Nelayan KM 3 Putri 777 Hilang di Perairan Limpoge, Satpolair Polres Sinjai Lakukan Pencarian

(Dok.Istimewa)

SINJAI, MarajaNews—Satuan Polisi Perairan (Satpolair) Polres Sinjai bergerak cepat merespons laporan hilangnya seorang nelayan yang merupakan Anak Buah Kapal (ABK) KM 3 Putri 777.

Korban bernama Aidil (20), dikabarkan hilang saat melaut di Perairan Limpoge, Kabupaten Sinjai.

Bacaan Lainnya

Kapolres Sinjai melalui Kasat Polair AKP Jamaluddin mengungkapkan bahwa insiden tersebut terjadi pada Sabtu (31/1/2026) pagi sekitar pukul 07.00 WITA.

Korban diduga terjatuh saat kapal hendak berlabuh.

Baca Juga:  Siswa MTs Darul Hikmah Lenggo-Lenggo Ukir Prestasi di Porseni HAB Kemenag 2026

“Peristiwa berawal saat kapal hendak lego jangkar di Taka Limpoge setelah dari rompong. Korban diperkirakan terjatuh saat berjalan di pinggir kapal, kemungkinan hendak ke bagian belakang untuk buang air,” jelas AKP Jamaluddin saat memimpin pencarian di perairan Pulau Sembilan.

Hingga Sabtu Sore tim gabungan yang terdiri dari personel Satpolair dan nelayan setempat masih terus menyisir lokasi kejadian.

“Sampai saat ini keberadaan korban belum diketahui.
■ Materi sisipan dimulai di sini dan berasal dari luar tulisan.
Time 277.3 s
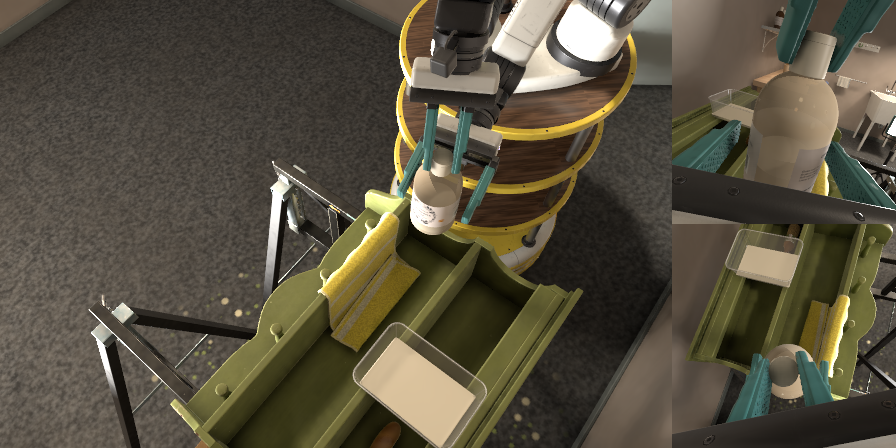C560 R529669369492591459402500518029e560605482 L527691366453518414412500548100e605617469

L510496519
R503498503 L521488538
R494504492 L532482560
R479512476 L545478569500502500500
Kami masih terus melakukan upaya pencarian secara intensif,” tambahnya.

Paman korban, Amin, membenarkan bahwa Aidil sedang beraktivitas di luar kapal saat musibah terjadi. Mewakili pihak keluarga di Lingkungan Kokoe, Kelurahan Lappa, ia berharap Aidil segera
ditemukan dalam keadaan selamat.

Baca Juga:  Dari Kisah Viral ke Ruang Kelas, MBG Jadi Pengingat Syukur Siswa di Sinjai

“Kami sangat berharap Aidil bisa berkumpul kembali bersama keluarga. Kami juga berterima kasih atas respons cepat dan bantuan dari Polair dalam proses pencarian ini,” tutur Amin.

Berdasarkan informasi yang dihimpun, Aidil merupakan ABK dari KM 3 Putri 777 milik pengusaha H. Ridwan Arsyad. Lokasi jatuhnya korban di daerah Limpoge diketahui hanya berjarak beberapa mil laut dari Kecamatan Pulau Sembilan.